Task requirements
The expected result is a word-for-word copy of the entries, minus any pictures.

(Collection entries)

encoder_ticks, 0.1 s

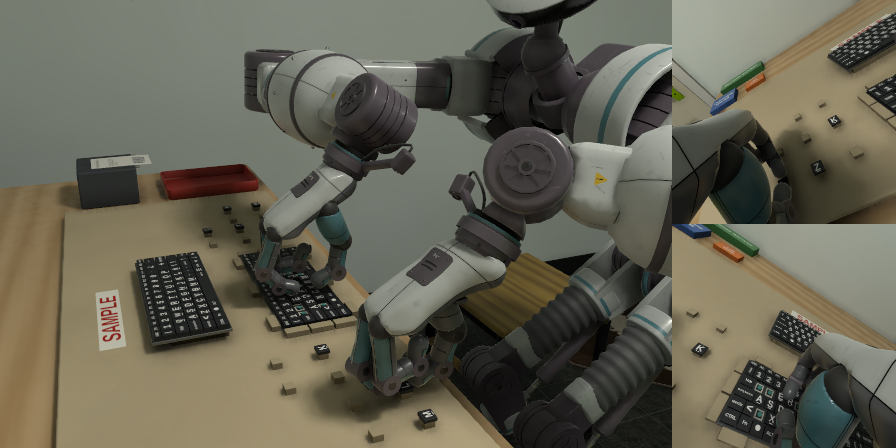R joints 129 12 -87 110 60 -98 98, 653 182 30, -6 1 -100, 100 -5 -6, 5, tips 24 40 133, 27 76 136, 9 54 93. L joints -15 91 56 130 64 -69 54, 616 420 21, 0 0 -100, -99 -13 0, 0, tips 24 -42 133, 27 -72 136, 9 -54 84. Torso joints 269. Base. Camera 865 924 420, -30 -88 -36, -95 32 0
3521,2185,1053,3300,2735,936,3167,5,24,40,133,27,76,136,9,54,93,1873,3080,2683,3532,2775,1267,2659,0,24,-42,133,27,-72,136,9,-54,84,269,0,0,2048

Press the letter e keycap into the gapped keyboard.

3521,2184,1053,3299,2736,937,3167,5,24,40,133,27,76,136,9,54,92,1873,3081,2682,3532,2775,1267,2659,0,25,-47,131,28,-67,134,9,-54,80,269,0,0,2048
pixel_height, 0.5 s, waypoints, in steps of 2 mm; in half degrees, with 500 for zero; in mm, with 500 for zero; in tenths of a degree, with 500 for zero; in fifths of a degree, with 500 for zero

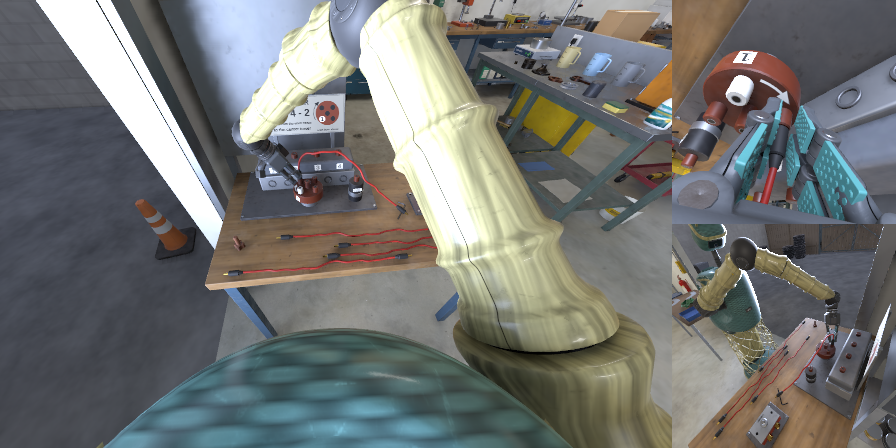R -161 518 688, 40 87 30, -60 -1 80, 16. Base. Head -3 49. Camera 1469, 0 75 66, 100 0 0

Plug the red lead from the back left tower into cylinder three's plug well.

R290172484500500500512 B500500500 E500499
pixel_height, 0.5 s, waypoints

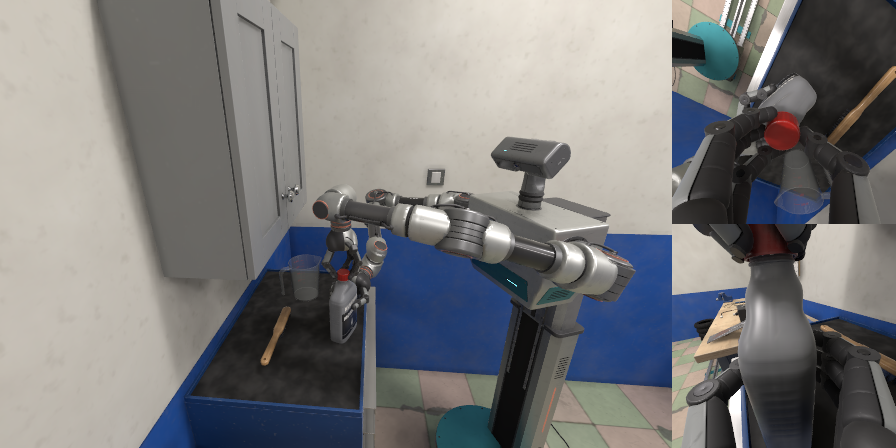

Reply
encoder_ticks, 0.1 s

R joints 129 12 -87 110 60 -98 98, 653 182 30, -6 1 -100, 100 -5 -6, 5, tips 24 40 133, 27 76 136, 9 54 93. L joints -15 91 56 130 64 -69 54, 616 420 21, 0 0 -100, -99 -13 0, 0, tips 24 -42 133, 27 -72 136, 9 -54 84. Torso joints 269. Base. Camera 865 924 420, -30 -88 -36, -95 32 0
3521,2185,1053,3300,2735,936,3167,5,24,40,133,27,76,136,9,54,93,1873,3080,2683,3532,2775,1267,2659,0,24,-42,133,27,-72,136,9,-54,84,269,0,0,2048

Press the letter e keycap into the gapped keyboard.

3521,2184,1053,3299,2736,937,3167,5,24,40,133,27,76,136,9,54,92,1873,3081,2682,3532,2775,1267,2659,0,25,-47,131,28,-67,134,9,-54,80,269,0,0,2048
pixel_height, 0.5 s, waypoints, in steps of 2 mm; in half degrees, with 500 for zero; in mm, with 500 for zero; in tenths of a degree, with 500 for zero; in fifths of a degree, with 500 for zero

R -161 518 688, 40 87 30, -60 -1 80, 16. Base. Head -3 49. Camera 1469, 0 75 66, 100 0 0

Plug the red lead from the back left tower into cylinder three's plug well.

R290172484500500500512 B500500500 E500499
pixel_height, 0.5 s, waypoints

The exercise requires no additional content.